Я попала в аварию, это помнила в совершенстве. Но, что до этого — несколько смутно. Когда гнала свой автомобиль на полной скорости по трассе, то чётко сознавала, что хочу исчезнуть. Катастрофическими усилиями отматываю плёнку памяти назад. Бледное и перекошенное лицо матери, красные веки и застывшие слёзы на глазах. Снова кадр назад — мужское лицо, чёрный взор и презрительный оскал.

"Это твой отец, Вика. Настоящий… А я… Я та проститутка, которая бросила своё чадо у дверей больницы. Тебя…"

Сердце усиленней застучало, в груди заклокотало, тут же стало трудно дышать. Обида, боль унижения и стыд вновь заполнили душу до краёв. Капли слёз дорожками устремились по моим щекам.

— Эй, эй! — Я не видела, как в палате появился мужчина в белом халате. — Только не плакать, — обеспокоенно отложил папки в сторону и, бесцеремонно сев на край койки, взял меня за руку. — У тебя сломано ребро и слегка повреждено лёгкое. Поэтому делать что-то резкое не стоит. Плачь — одно из них.

Я взглянула на него через пелену воды, и так и замерла, разглядывая.

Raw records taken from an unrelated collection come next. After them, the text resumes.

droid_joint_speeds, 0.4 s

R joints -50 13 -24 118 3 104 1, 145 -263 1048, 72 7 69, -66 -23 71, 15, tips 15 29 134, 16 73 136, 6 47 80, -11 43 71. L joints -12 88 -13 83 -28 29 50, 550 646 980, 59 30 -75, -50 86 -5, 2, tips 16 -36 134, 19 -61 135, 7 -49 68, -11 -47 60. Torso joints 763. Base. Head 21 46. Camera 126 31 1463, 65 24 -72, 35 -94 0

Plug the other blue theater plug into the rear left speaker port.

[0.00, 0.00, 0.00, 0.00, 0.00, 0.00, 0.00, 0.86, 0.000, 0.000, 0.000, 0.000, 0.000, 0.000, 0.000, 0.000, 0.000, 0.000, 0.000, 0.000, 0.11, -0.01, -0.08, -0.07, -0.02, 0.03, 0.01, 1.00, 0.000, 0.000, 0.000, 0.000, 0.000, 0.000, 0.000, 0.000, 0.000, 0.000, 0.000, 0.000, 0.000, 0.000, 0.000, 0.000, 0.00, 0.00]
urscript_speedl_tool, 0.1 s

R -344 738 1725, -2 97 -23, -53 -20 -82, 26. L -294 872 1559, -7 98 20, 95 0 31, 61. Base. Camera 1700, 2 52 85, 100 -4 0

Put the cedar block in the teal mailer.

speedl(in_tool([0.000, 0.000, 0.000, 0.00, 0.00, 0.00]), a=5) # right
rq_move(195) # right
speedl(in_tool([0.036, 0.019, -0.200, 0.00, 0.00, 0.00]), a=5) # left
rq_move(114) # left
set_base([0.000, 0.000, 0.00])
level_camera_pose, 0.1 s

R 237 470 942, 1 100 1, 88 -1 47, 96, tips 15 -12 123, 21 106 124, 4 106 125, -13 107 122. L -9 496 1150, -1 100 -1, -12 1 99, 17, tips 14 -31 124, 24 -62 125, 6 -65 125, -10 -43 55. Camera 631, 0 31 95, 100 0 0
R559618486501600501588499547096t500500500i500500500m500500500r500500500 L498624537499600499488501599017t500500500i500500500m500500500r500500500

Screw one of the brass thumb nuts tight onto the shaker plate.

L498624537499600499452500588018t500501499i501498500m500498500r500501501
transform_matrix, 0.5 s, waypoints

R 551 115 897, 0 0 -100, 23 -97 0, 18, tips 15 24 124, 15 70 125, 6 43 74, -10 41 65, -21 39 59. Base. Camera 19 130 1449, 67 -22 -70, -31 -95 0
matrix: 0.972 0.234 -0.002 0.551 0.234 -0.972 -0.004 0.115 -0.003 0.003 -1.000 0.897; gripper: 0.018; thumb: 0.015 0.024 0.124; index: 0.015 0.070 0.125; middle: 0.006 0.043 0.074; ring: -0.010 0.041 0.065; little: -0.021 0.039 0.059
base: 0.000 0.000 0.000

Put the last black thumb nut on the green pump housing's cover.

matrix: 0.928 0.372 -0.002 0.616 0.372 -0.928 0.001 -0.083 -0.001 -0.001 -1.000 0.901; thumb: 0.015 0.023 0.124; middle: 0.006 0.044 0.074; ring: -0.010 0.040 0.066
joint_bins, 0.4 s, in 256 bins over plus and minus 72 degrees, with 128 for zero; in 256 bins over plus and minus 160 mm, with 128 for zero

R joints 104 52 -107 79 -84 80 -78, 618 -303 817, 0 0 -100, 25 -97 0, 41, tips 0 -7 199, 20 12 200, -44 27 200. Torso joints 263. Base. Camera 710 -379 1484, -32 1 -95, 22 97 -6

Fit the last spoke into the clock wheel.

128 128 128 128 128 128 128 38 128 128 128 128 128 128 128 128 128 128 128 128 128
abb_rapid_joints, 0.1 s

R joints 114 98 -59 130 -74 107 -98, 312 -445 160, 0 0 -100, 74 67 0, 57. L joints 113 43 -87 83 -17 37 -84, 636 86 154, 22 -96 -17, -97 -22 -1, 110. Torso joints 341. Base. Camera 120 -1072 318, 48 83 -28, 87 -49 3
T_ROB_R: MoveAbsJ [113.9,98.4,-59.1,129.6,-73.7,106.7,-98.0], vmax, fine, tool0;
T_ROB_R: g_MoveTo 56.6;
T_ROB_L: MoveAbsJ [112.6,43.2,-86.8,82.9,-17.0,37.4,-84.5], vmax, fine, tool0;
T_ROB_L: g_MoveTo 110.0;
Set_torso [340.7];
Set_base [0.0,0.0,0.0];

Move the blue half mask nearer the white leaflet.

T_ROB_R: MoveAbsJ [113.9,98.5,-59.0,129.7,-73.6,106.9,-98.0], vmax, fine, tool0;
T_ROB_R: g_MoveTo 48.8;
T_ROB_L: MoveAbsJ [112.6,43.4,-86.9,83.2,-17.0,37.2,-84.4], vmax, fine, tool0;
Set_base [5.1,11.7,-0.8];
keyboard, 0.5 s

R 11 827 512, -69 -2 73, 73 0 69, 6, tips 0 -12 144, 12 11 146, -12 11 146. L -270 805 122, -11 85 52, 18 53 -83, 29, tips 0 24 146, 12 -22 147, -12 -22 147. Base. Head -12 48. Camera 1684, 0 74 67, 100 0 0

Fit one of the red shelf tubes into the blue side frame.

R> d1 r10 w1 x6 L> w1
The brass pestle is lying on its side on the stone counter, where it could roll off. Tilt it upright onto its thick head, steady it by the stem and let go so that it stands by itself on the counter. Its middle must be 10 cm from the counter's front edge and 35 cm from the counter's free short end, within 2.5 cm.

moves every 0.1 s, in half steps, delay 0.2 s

Невольно утонула в этом лике. Не больше сорока. Мягкая улыбка. Серые с каким-то туманом глаза. Каштановые слегка вьющиеся волосы. Тонкие, розовые губы, прямой чуть с горбинкой нос, слегка впалые от усталости щёки. Он был привлекателен, но что-то в его облике заставляло проявить к нему сочувствие. Туман в глазах приобретен жизненной неурядицей. Осунувшееся лицо бессонными ночами и какими-то внутренними переживаниями.

— Схватываешь прямо налету, — широко улыбнулся доктор. Он потёр мою ладонь и, выдохнув, поднялся с койки. — Я — Михаил и сразу же поправлю, я — не врач. Фаина по-любому уже наплела.

Опешив, уставилась на мужчину.

— Не понимаю…, — контрольно заглянула под больничную рубашку — верно, бинты. — А как же это всё?

— Я — бывший хирург, — кивнул он, и в голосе уличила сиплость давней тоски. — Это стены моего консультационного центра по ортопедии и нейрохирургии. Операции здесь запрещены. В плане тебя, у меня не осталось выбора, прости. Ты могла умереть, не доехав до квалифицированных врачей. Повезло, что по встречке ехал тогда именно я. Твоя машина упала в кювет и дважды перевернулась. Честно сказать, думал, что ты погибла. Изо рта шла кровь. Связь на той трассе ужасная, а моя клиника в десяти минутах пути оттуда. Потому решил действовать сам.